In Contstant Prayer by Robert Benson I wish I lived next door to Robert Benson and his family. I wish I could grab my coffee in the morning and walk over and listen. I believe I could sit and listen to him talk about the weather until the Lord returns and I would be closer to Jesus for taking the time. Between the Dreaming and the Coming True will always be my favorite book of his, but this one is running a close second. Again I have to be amazed at the Lord for brining the resources I need at the perfect time. And I promise tomorrow's post will NOT be on the daily office as I know just last week this topic would have bored me to tears.
BUT this book is not just about the daily office. It is about living in constant prayer, about the ancient practices of prayer and about returning to reverence when it comes to prayer. I am so guilty of entering into his presence haphazardly, spouting off a few things, and going on about my day. And although I cherish being close to the Lord, I am not his buddy. I have just entered into the holiness, the majesty, the very door that if Jesus wasn't there to interceed for me - I'd be poof! gone. I'm so thankful to have the honor of being His, but most of the time I find the need to be much more respectful.

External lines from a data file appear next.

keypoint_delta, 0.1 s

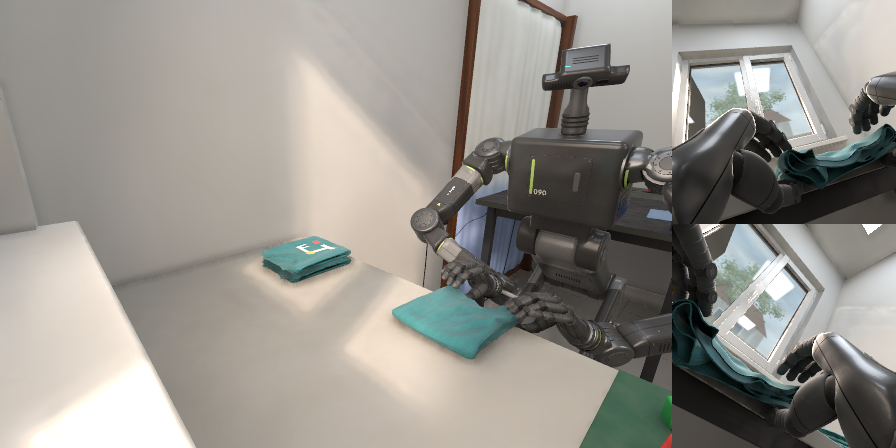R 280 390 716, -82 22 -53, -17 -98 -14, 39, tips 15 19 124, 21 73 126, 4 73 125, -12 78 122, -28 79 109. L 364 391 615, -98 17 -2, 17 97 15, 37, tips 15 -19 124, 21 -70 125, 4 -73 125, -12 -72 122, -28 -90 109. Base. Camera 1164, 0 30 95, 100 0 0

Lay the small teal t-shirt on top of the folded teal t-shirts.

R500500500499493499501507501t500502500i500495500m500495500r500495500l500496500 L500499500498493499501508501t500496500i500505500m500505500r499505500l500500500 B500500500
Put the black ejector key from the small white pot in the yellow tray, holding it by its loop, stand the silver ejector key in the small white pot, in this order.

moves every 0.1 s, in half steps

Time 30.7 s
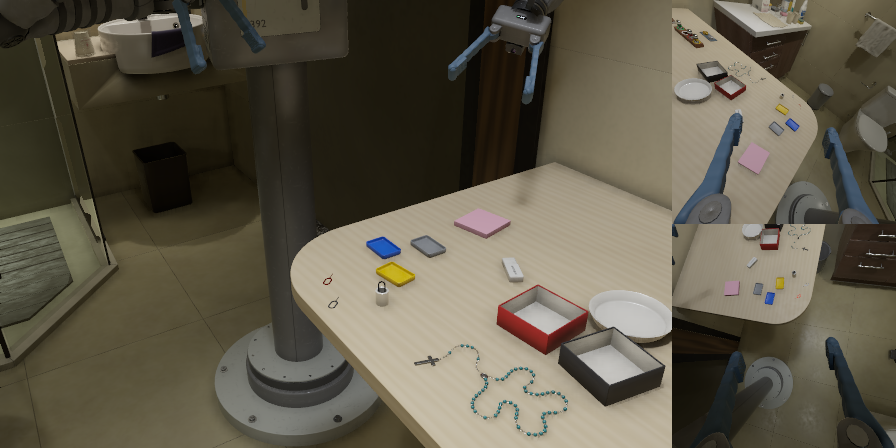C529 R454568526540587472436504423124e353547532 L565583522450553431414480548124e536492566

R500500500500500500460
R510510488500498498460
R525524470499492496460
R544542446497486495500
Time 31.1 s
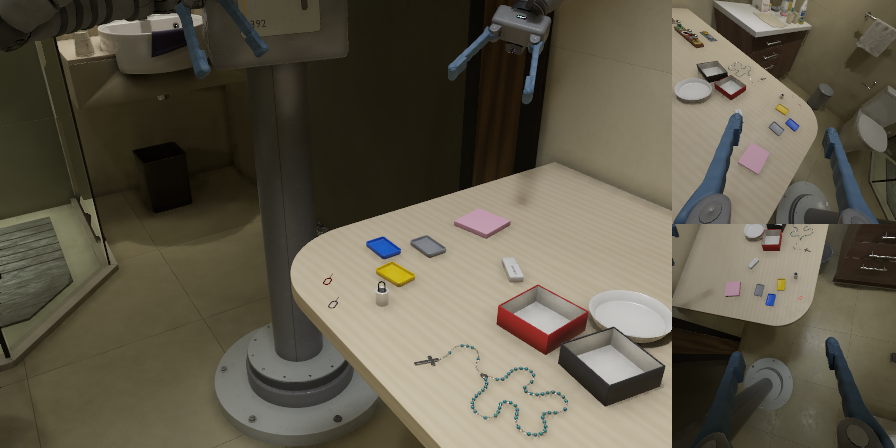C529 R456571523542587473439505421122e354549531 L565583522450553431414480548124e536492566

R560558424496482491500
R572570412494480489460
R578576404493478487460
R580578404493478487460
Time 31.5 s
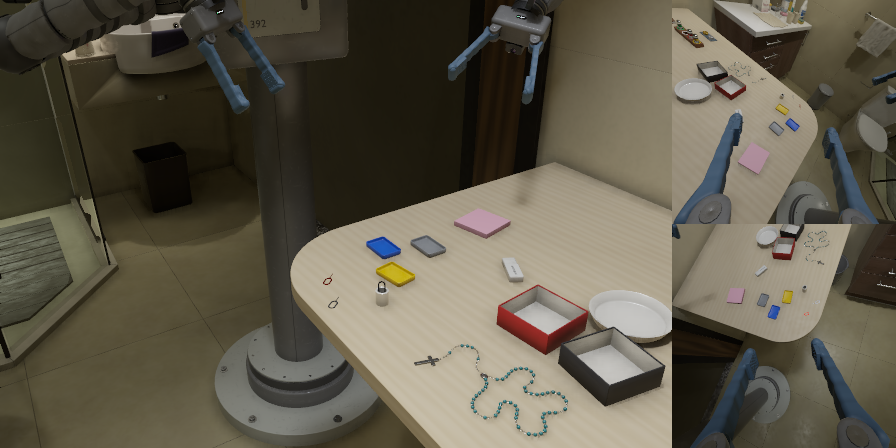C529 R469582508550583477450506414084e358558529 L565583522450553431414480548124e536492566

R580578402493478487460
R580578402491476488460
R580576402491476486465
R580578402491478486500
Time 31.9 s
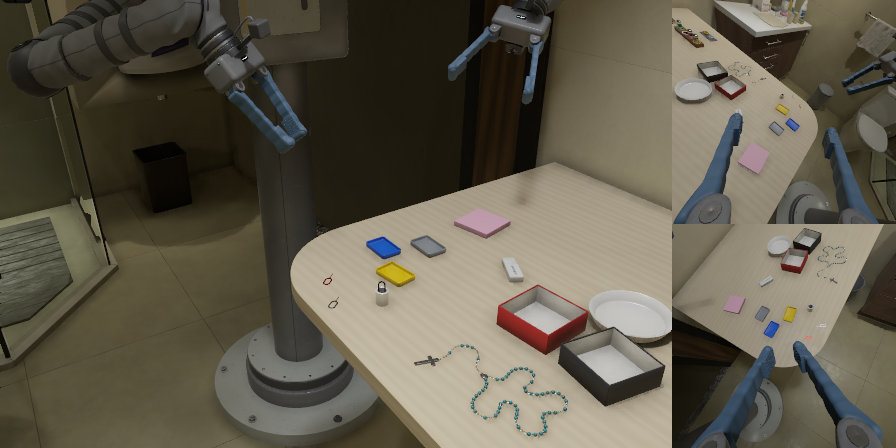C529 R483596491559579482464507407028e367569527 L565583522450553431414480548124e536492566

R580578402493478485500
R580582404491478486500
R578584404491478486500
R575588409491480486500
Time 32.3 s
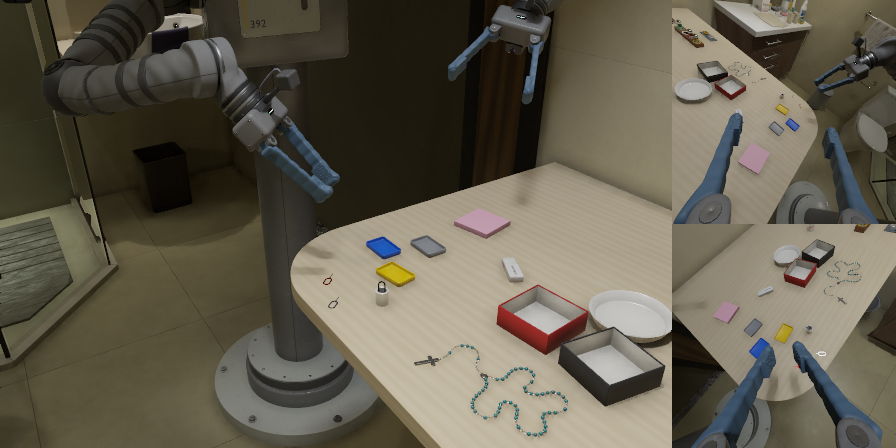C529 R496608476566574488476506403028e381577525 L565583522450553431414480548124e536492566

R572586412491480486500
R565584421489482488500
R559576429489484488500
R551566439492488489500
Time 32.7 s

We are not on the same level. He is Creator. I am creation. He is Alpha and Omega. I am mortal. He breathed life into Adam and all who came after. I have yet to be breathing for 3 decades. He calls me friend. I call Him Savior. He started my heart beating and when He wants it to stop there won't be a cariologist alive that can start it again. He is the Judge. I will stand judgement. He is the Shepherd. I am a sheep. He loves me. I love him too. Maybe that's just enough for us to have in common.